Превращения, возможно более точно — жизнь форм и их развитие, согласно М. К. Мамардашвили, объясняют возникновение феноменов иррациональности, синкретичности, проявляющихся как в познании, так и в поведении человека. Важно, что превращенные формы не утрачивают предметности, присутствовавшей в исходных внешних формах. Но, конечно, предметность также выступает не в своих исходных, а в превращенных формах. М. К. Мамардашвили характеризует последние как квазисубстанциональные объекты, как квазипредметы, предметы-фантомы. Сложность их исследования состоит в том, что превращенные формы — это не просто видимость, а внутренняя форма видимости, т. е. устойчивое и воспроизводящееся ядро. Он специально подчеркивает, что превращенность "есть качественно новое дискретное явление, в котором предшествующие промежуточные звенья "сжались" в особый функциональный орган, обладающий уже своей особой квазисубстанциональностью (и, соответственно, новой последовательностью акциденций, часто обратной действительной)" [21, с. 275].

Обратим внимание на то, что М. К. Мамардашвили, раскрывая понятие "превращенной формы", использовал весьма эффективные, с точки зрения психолога, приемы его доопределения. Он дал ряд эквивалентов этого понятия: квазисубстанциональность, предмет-фантом, внутренняя форма видимости, функциональный орган, а в своих последних размышлениях на эту тему описывал феномен превращенной формы в терминах внутреннего поля, внутреннего пространства (ср. О. Мандельштам: "пространства внутренний избыток"), в котором может

187

осуществляться внутреннее движение (или живое движение души), саморазвитие. Этот ассоциативный ряд существенно облегчает использование понятия превращенной формы и его объяснительного потенциала в психологических исследованиях. Напомним, что превращенная форма в логике М. К. Мамардашвили служит основанием для объяснения иррациональности сознания, синкретичности мышления, спонтанности их развития, "сжатости", обратимости внешнего и внутреннего, возможной инверсии в последовательности формирования внешнего и актуализации внутреннего. Примером последней может служить семантическая или ценностная оценка ситуации до ее расчлененного восприятия, а тем более запоминания ее элементов.

Очень важна идентификация превращенной формы с функциональным органом.
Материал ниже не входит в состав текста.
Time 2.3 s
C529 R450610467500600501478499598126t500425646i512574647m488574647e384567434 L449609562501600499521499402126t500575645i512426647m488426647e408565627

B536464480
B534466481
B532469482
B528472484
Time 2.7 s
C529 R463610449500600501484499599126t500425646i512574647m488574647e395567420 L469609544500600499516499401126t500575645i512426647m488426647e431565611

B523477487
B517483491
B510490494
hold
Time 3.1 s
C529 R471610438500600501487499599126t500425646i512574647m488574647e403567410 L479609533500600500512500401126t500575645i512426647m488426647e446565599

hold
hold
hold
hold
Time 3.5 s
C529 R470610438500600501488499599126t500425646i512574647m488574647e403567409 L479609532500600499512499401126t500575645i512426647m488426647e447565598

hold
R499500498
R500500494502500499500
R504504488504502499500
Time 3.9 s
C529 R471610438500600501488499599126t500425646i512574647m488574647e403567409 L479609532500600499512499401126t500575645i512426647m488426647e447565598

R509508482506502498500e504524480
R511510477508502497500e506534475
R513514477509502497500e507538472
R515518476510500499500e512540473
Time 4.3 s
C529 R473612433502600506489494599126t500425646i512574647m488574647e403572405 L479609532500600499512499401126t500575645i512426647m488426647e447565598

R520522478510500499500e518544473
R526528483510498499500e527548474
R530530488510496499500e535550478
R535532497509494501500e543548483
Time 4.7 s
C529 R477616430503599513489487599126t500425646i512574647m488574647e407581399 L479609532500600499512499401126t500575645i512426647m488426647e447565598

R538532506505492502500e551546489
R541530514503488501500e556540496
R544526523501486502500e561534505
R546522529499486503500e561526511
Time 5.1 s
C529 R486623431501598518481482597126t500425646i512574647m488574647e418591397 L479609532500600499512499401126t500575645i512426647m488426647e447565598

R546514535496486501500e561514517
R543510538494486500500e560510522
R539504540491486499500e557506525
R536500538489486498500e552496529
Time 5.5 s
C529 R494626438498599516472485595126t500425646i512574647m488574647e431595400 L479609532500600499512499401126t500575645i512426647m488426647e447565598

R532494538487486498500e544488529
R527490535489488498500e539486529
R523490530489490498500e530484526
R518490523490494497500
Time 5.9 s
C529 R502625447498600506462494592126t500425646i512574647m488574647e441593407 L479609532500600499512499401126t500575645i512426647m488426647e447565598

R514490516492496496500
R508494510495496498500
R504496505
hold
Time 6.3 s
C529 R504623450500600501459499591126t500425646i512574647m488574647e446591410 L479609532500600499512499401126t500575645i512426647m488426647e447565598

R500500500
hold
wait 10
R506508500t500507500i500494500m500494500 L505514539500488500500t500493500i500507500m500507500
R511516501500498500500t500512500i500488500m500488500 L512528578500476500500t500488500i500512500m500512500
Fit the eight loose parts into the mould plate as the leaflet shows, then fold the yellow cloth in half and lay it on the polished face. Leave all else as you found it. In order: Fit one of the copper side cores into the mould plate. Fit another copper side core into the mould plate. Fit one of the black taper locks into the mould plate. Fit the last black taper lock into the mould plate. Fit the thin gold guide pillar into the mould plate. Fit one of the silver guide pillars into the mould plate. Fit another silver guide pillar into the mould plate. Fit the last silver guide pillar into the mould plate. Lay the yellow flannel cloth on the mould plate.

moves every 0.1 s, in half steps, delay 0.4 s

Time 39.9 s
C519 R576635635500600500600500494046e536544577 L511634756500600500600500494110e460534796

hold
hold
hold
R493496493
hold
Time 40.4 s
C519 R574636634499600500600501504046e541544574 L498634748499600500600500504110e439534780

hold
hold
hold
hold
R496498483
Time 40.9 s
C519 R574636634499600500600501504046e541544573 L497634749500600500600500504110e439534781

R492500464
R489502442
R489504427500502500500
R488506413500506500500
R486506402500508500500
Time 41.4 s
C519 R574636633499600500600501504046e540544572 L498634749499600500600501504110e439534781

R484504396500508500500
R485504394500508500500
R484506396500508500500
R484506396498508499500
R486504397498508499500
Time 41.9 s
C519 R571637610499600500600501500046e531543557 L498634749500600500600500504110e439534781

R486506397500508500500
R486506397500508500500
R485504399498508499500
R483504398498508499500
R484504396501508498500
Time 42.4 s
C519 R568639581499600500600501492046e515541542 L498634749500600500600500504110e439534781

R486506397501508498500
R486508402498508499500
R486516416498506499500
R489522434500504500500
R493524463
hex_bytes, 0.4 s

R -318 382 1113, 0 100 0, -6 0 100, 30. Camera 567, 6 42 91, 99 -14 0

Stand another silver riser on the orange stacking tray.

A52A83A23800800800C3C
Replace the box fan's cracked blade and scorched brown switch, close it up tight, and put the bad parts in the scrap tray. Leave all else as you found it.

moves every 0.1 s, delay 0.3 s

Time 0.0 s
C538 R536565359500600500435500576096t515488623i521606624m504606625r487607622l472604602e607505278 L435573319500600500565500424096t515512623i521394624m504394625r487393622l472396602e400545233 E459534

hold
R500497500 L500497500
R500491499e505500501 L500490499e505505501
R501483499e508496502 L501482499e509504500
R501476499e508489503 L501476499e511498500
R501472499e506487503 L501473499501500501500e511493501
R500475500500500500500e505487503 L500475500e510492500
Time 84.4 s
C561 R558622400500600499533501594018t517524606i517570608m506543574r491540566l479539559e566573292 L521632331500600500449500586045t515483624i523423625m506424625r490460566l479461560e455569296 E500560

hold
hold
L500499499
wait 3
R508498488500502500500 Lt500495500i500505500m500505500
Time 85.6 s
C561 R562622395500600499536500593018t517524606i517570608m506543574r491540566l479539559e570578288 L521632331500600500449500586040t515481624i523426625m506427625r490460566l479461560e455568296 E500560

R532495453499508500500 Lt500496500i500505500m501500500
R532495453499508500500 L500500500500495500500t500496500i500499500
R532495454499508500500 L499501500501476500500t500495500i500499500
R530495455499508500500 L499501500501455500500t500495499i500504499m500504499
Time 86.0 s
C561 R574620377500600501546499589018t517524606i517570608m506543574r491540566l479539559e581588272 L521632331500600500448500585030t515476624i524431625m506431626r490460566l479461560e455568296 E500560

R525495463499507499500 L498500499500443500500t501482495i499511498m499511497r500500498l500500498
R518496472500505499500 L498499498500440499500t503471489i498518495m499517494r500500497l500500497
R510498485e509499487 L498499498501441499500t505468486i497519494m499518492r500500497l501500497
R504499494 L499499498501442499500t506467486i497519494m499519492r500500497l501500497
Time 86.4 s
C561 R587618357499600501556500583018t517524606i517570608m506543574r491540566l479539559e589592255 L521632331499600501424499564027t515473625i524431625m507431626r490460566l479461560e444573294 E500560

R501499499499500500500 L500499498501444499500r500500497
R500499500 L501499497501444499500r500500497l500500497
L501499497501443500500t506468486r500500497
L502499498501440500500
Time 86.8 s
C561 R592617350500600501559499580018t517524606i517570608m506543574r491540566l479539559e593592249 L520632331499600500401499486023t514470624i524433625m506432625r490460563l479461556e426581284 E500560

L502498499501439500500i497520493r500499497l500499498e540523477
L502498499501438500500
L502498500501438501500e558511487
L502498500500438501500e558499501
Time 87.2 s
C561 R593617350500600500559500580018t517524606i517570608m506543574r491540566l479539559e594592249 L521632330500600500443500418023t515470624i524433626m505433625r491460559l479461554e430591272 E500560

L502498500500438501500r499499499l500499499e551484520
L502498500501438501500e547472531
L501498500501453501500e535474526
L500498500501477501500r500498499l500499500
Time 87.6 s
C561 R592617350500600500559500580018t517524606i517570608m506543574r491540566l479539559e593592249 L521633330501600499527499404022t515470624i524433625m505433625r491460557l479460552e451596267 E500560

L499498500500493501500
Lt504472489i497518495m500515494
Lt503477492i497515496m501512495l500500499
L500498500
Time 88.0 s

Здесь вполне возможно (и необходимо) взаимообогащение этих понятий и скрывающихся за ними реальностей. Превращенная форма как и функциональный орган — это новообразования, без которых живое существо "замерзает", не развивается. Кстати, это же относится и к социуму. Другими словами, превращенные формы-новообразования, будь они результатом воздействия среды или спонтанных изменений, это механизм развития культуры, препятствующий ее длительному застыванию в формах цивилизации (или бескультурья).

Нам представляется, что анализ возникновения и развития превращенных форм есть одновременно анализ духовного развития человека.